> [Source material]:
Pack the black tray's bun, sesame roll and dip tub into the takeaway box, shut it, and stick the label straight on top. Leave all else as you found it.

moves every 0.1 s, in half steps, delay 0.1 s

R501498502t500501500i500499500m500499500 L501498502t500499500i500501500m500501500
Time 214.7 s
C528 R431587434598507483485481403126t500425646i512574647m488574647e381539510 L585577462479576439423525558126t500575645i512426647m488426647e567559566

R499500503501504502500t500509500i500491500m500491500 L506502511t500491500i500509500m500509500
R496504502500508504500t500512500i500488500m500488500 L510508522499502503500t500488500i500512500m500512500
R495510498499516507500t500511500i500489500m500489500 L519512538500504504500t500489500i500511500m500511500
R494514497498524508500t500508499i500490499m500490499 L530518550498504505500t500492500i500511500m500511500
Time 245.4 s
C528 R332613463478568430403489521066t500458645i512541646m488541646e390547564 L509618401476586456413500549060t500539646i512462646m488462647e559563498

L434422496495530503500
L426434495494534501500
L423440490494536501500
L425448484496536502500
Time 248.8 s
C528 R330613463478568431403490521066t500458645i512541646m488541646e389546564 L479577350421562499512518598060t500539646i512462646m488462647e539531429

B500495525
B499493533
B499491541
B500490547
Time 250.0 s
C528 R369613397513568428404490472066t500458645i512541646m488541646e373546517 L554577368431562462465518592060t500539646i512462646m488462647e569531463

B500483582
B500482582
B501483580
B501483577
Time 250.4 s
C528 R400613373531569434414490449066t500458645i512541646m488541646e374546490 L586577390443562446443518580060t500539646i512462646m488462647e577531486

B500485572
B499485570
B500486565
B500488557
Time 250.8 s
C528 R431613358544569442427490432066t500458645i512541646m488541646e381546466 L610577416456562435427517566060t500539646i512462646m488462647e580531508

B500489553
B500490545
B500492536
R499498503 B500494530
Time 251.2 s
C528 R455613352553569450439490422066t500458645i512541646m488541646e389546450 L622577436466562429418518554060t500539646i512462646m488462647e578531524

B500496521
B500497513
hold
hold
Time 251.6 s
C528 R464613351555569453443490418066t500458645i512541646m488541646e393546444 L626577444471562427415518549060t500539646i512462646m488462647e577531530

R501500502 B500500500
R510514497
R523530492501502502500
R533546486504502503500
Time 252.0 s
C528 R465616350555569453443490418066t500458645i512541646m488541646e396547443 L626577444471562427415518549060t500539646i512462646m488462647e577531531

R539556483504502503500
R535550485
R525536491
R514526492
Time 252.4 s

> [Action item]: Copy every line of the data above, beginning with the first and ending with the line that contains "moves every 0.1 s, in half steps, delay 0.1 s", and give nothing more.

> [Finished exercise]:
Pack the black tray's bun, sesame roll and dip tub into the takeaway box, shut it, and stick the label straight on top. Leave all else as you found it.

moves every 0.1 s, in half steps, delay 0.1 s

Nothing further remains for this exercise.